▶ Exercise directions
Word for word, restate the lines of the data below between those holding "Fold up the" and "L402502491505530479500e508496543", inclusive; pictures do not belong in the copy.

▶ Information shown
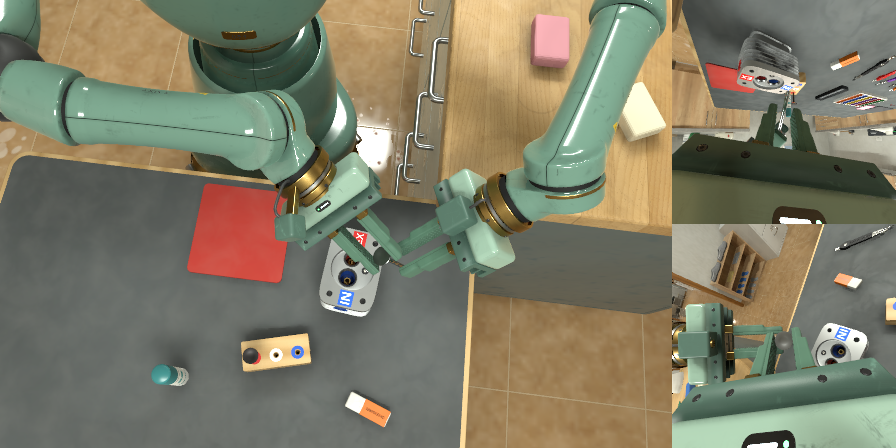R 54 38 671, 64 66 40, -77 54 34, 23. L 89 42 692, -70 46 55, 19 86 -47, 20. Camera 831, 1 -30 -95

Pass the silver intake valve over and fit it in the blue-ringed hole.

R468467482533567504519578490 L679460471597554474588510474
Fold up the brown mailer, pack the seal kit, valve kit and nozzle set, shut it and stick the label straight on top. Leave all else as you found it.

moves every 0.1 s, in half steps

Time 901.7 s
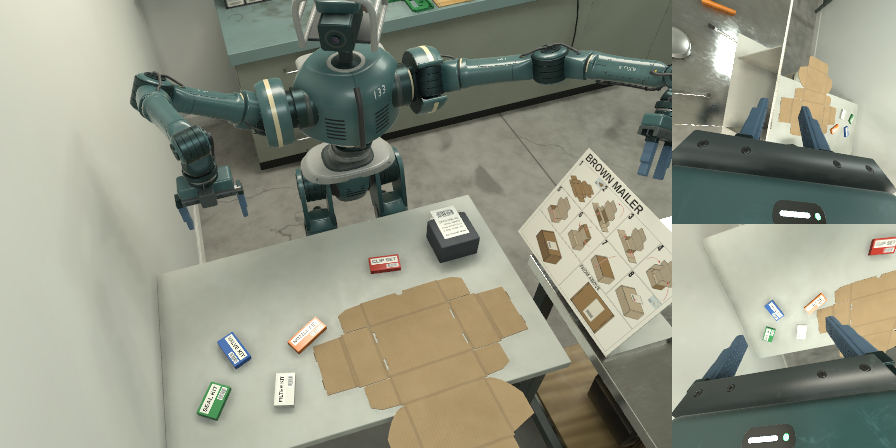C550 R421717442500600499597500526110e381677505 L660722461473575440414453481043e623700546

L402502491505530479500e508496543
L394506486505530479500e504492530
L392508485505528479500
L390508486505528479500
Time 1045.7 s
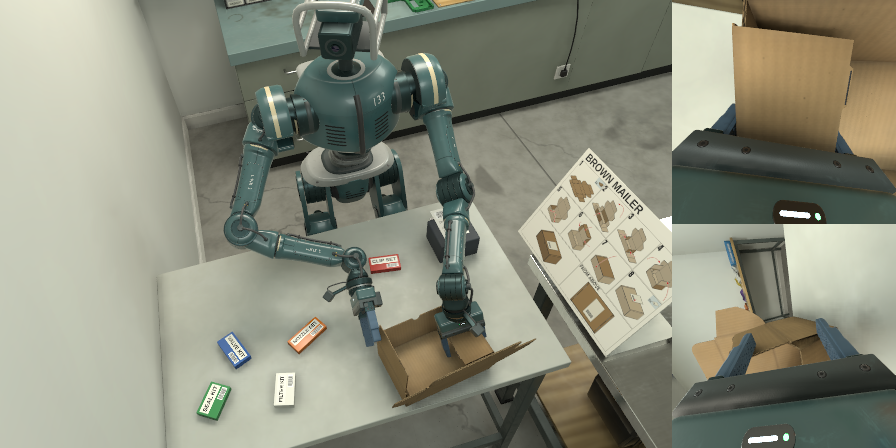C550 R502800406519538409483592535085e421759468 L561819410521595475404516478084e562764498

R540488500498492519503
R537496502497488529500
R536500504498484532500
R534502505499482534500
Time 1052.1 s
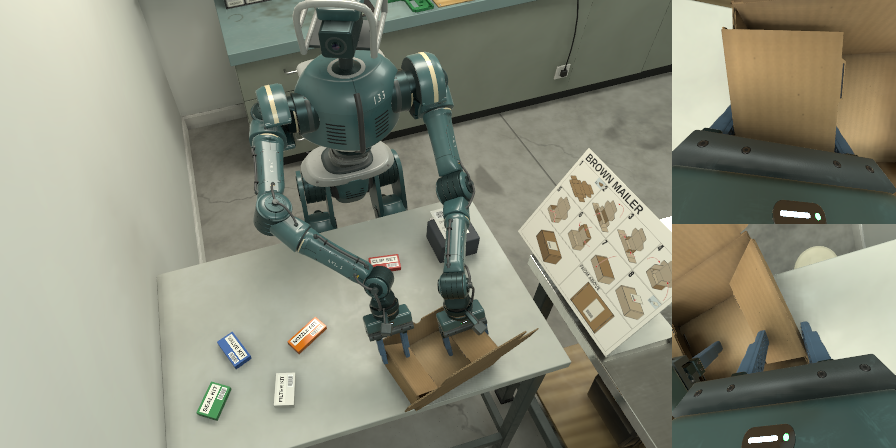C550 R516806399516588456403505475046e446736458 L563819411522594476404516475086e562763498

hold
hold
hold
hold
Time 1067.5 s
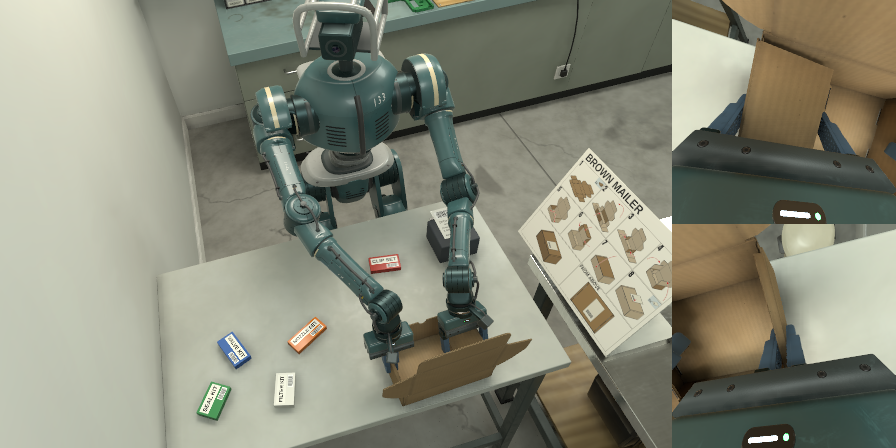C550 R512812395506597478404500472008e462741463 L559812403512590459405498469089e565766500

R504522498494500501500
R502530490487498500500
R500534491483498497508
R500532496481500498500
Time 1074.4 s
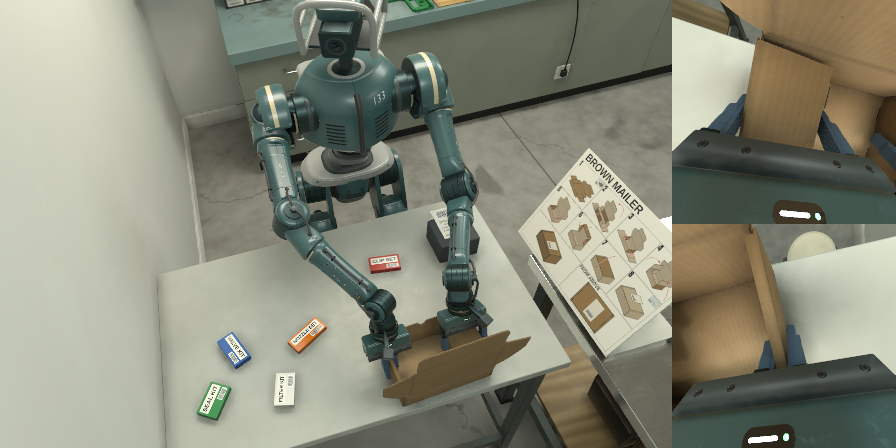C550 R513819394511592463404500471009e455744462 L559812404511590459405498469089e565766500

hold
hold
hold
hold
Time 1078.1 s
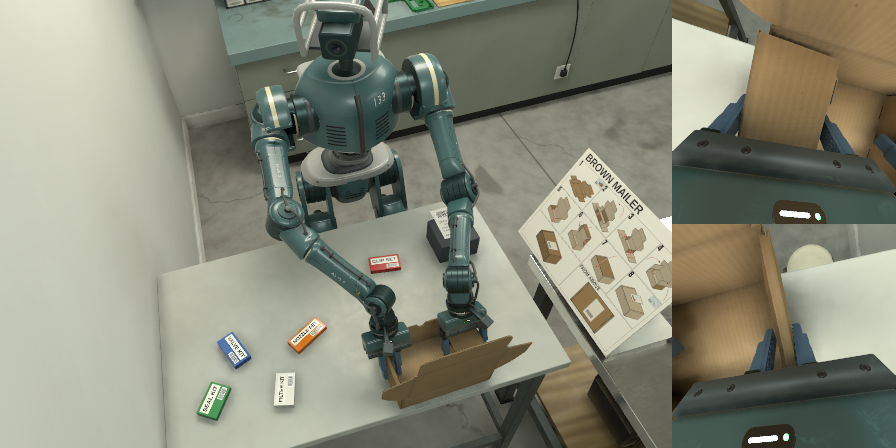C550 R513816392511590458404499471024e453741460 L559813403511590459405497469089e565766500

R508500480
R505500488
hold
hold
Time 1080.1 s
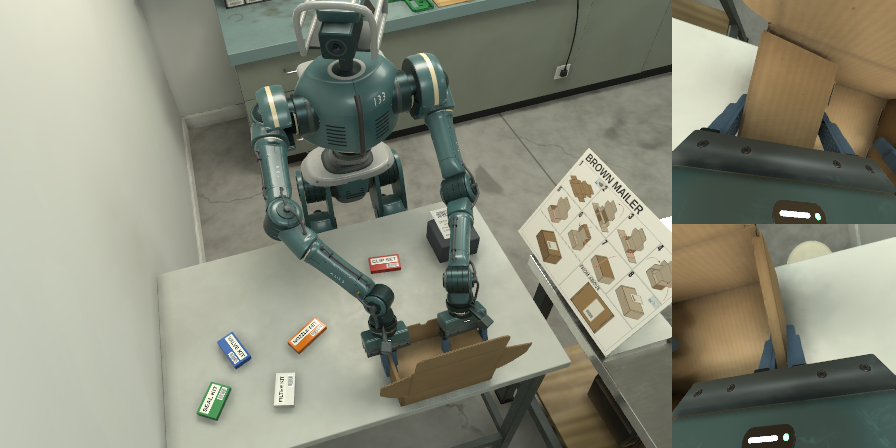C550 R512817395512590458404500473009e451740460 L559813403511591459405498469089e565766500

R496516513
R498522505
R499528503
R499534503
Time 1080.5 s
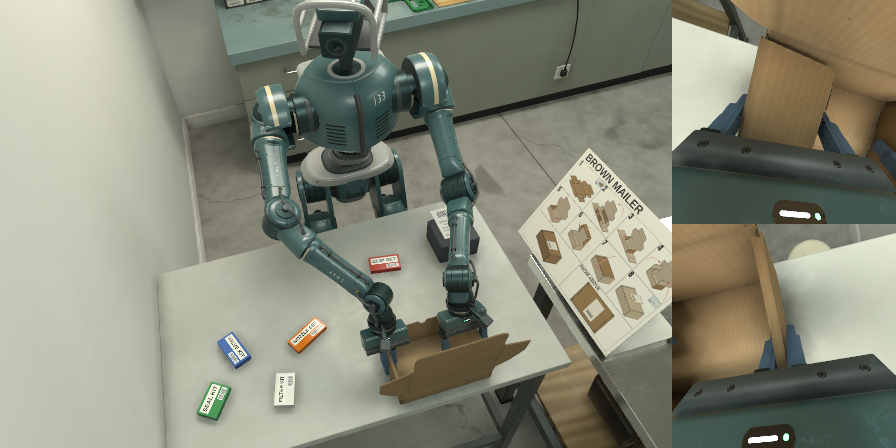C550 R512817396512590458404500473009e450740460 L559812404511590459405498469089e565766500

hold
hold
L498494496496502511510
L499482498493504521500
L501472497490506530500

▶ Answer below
Fold up the brown mailer, pack the seal kit, valve kit and nozzle set, shut it and stick the label straight on top. Leave all else as you found it.

moves every 0.1 s, in half steps

Time 901.7 s
C550 R421717442500600499597500526110e381677505 L660722461473575440414453481043e623700546

L402502491505530479500e508496543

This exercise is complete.